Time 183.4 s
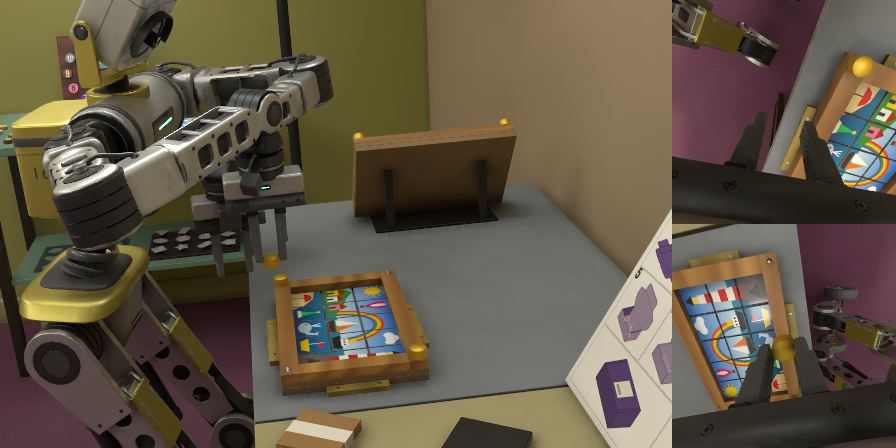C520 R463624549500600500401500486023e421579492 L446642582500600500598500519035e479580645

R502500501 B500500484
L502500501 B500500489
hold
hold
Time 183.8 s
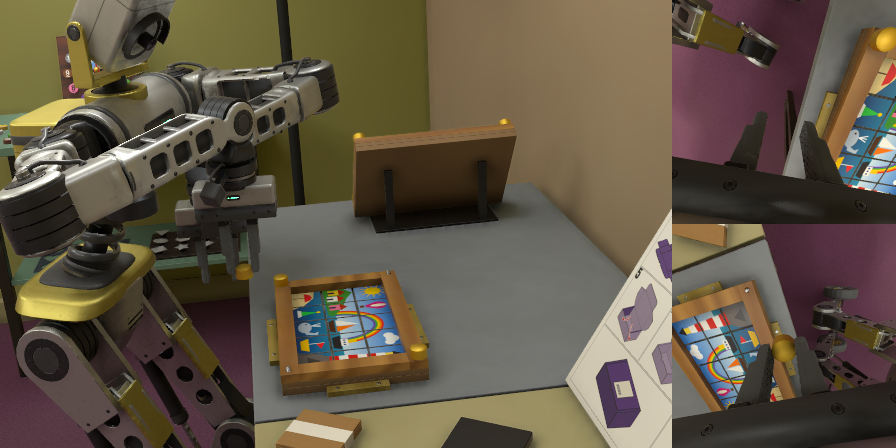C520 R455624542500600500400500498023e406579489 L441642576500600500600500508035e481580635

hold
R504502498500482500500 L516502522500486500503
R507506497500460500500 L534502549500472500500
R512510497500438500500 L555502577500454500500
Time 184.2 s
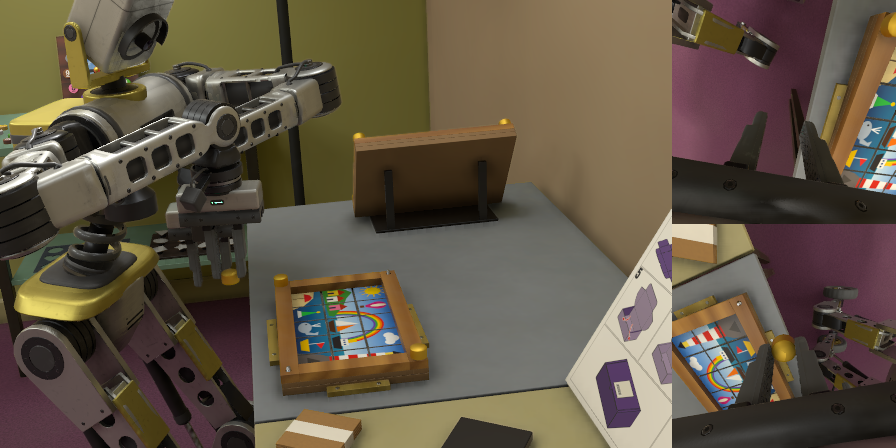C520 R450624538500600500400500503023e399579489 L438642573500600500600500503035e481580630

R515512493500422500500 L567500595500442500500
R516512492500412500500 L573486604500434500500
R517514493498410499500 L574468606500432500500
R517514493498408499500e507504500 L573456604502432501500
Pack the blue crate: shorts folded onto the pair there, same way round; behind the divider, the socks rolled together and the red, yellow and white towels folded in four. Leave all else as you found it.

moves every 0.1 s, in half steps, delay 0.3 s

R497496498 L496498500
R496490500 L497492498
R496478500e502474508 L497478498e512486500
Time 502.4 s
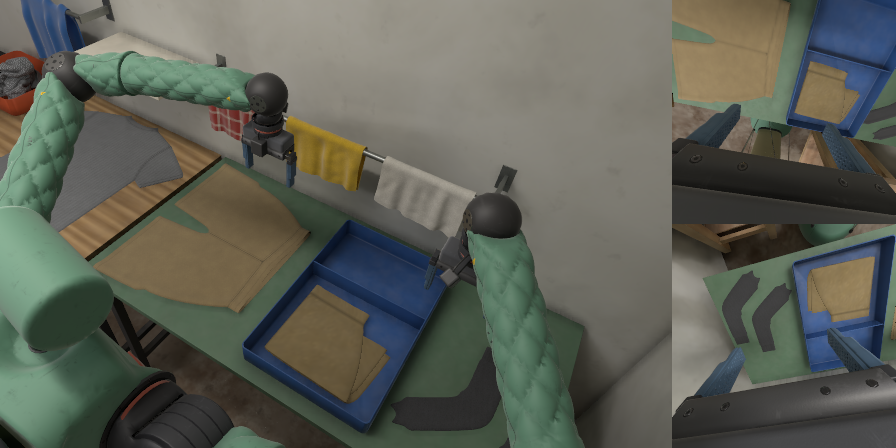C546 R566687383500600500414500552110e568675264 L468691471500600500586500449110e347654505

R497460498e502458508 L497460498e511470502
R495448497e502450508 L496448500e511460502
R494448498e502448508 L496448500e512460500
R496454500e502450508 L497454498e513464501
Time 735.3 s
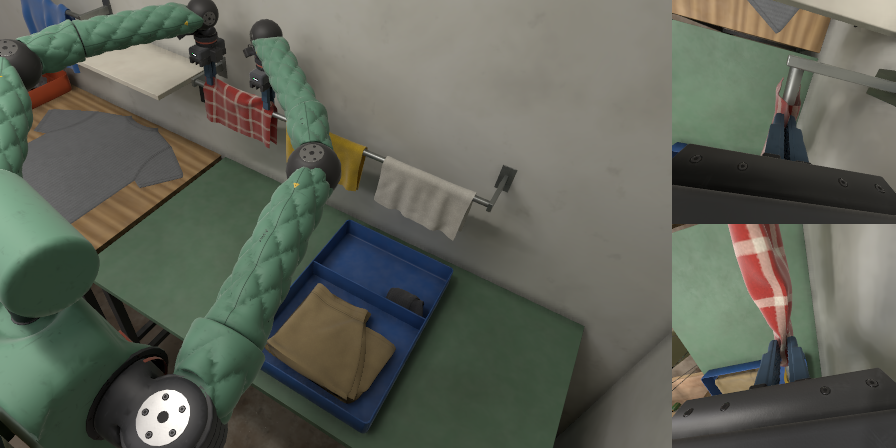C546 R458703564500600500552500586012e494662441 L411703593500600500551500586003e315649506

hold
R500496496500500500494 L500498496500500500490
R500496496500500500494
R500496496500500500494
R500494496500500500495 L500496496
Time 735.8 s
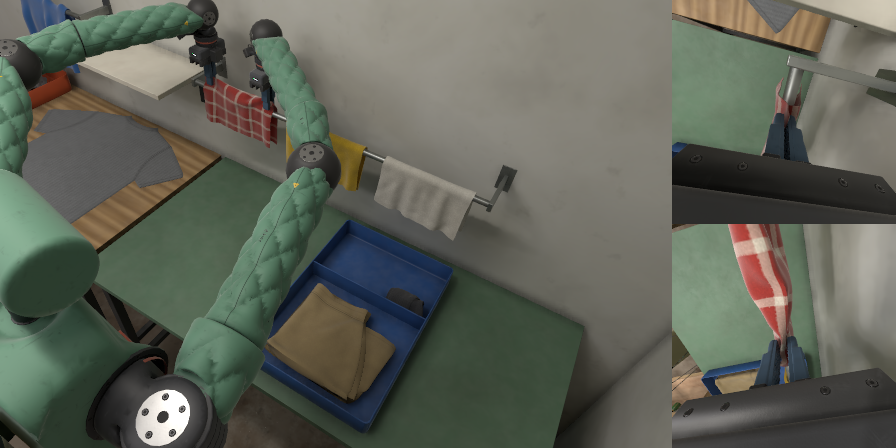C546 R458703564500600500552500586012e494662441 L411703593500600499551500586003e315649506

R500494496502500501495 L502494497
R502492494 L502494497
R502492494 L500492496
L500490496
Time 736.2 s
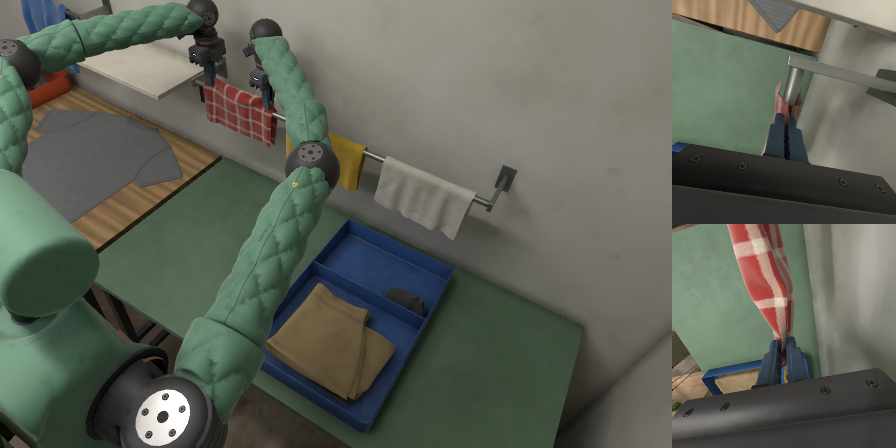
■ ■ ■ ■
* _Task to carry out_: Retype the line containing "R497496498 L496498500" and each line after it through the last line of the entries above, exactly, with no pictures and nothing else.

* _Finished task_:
R497496498 L496498500
R496490500 L497492498
R496478500e502474508 L497478498e512486500
Time 502.4 s
C546 R566687383500600500414500552110e568675264 L468691471500600500586500449110e347654505

R497460498e502458508 L497460498e511470502
R495448497e502450508 L496448500e511460502
R494448498e502448508 L496448500e512460500
R496454500e502450508 L497454498e513464501
Time 735.3 s
C546 R458703564500600500552500586012e494662441 L411703593500600500551500586003e315649506

hold
R500496496500500500494 L500498496500500500490
R500496496500500500494
R500496496500500500494
R500494496500500500495 L500496496
Time 735.8 s
C546 R458703564500600500552500586012e494662441 L411703593500600499551500586003e315649506

R500494496502500501495 L502494497
R502492494 L502494497
R502492494 L500492496
L500490496
Time 736.2 s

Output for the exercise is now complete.